Perché il bilancio del Pdl al Nord è sicuramente fallimentare: incapace di contrastare l’avversario a Torino e Bologna, bastonato a Milano (con il premier-capogruppo che oltretutto perde quasi metà delle preferenze rispetto a cinque anni fa…), autoflagellatosi a Trieste, con una morìa generale di punti persi (meno 10 a Bologna, meno 12 a Ravenna, meno 15 a Trieste, meno 7 a Milano…).

Ma quello del Carroccio non è certo di molto più confortante: perde in 14 dei 15 comuni capoluogo dov’era in corsa, con la sola eccezione di Bologna; cede 3 punti a Torino e 6 a Pavia; non riesce neppure a inserirsi nel ballottaggio del comune-simbolo di Gallarate; nella stessa roccaforte trevigiana, dove pure conferma fin dal primo turno il suo presidente di Provincia, lascia sul terreno 5 punti, e per giunta deve fare i conti con un astensionismo cosmico (44 per cento, come dire che oltre 4 trevigiani su 10 non hanno trovato nessun motivo valido per concedersi una puntata domenicale ai seggi). Nei centri minori dove aveva scelto di correre in solitario, rimedia una serie di sconfitte che lo vedono oltretutto escluso dagli spareggi elettorali in agenda tra quindici giorni.

Insomma, non c’è dubbio alcuno: al tirar delle somme, entrambi gli alleati sopra il Po portano a casa brutte pagelle, vedendo di fatto bocciata la loro alleanza di governo. E se il Pdl, oltre ad arrampicarsi sugli specchi com’è pessima consuetudine della politica italiana (arrivando a parlare di “un sostanziale pareggio”…), si è già affrettato a blandire la Lega invitandola a non fare sfracelli, l’umore di quest’ultima è ben più nero, come già rivelano le prime esternazioni dei bloggisti padani.

Certo, nessuna rottura traumatica è  alle viste.

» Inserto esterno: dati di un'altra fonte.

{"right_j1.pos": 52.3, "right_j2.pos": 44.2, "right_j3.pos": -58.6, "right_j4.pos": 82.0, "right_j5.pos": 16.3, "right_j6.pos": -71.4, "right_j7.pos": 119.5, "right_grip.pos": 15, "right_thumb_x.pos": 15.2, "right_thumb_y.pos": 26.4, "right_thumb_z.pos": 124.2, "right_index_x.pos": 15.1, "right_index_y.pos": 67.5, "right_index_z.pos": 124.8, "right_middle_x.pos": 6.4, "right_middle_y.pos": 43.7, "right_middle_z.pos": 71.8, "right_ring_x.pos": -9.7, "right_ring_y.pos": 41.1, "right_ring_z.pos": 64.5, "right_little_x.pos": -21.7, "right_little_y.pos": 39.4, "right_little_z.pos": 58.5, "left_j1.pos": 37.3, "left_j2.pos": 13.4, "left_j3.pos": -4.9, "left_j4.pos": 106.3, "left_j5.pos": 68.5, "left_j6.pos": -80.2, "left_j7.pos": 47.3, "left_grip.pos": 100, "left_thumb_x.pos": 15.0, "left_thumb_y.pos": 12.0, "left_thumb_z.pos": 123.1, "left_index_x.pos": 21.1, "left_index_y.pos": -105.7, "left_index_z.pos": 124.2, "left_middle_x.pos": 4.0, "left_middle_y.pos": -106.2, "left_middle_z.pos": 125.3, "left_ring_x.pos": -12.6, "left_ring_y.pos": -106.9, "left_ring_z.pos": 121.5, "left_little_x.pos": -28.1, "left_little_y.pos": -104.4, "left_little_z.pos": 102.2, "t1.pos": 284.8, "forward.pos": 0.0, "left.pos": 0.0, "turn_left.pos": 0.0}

Ma il voto apre indubbiamente scenari di medio-lungo periodo: perché Bossi sta cominciando a toccare con mano che prezzo debba pagare il suo movimento all’alleanza di ferro con il Cavaliere, ingoiando di tutto, dai soldi al sud (Catania, Palermo, Reggio…) alla campagna acquisti in Parlamento a suon di poltrone da sottosegretario.

E soprattutto perché, col suo fiuto da indiscusso animale politico, si sente scappare di mano i consensi della sua base elettorale. C’è un dato in particolare che esce da questa tornata elettorale, per quanto riguarda il Carroccio: il cavallo di battaglia federalista paga molto meno di quanto i suoi dirigenti si attendessero. La gente comune vota Lega per gli immigrati, la sicurezza, le tasse, l’economia, la burocrazia; di un federalismo che verrà (e che intanto di fatto sta costando di più in fiscalità locale) non riesce ad entusiasmarsi.

Rimane importante per Bossi portarlo a casa, non c’è dubbio. Ma non al prezzo di difendere Berlusconi a tutti i costi. Se perdiamo a Milano è colpa sua, aveva detto di fatto anche se non in termini così espliciti il “senatùr” prima dell’apertura dei seggi. Appuntamento alla sera di lunedì 30 maggio, potrebbe essere l’ora dei conti.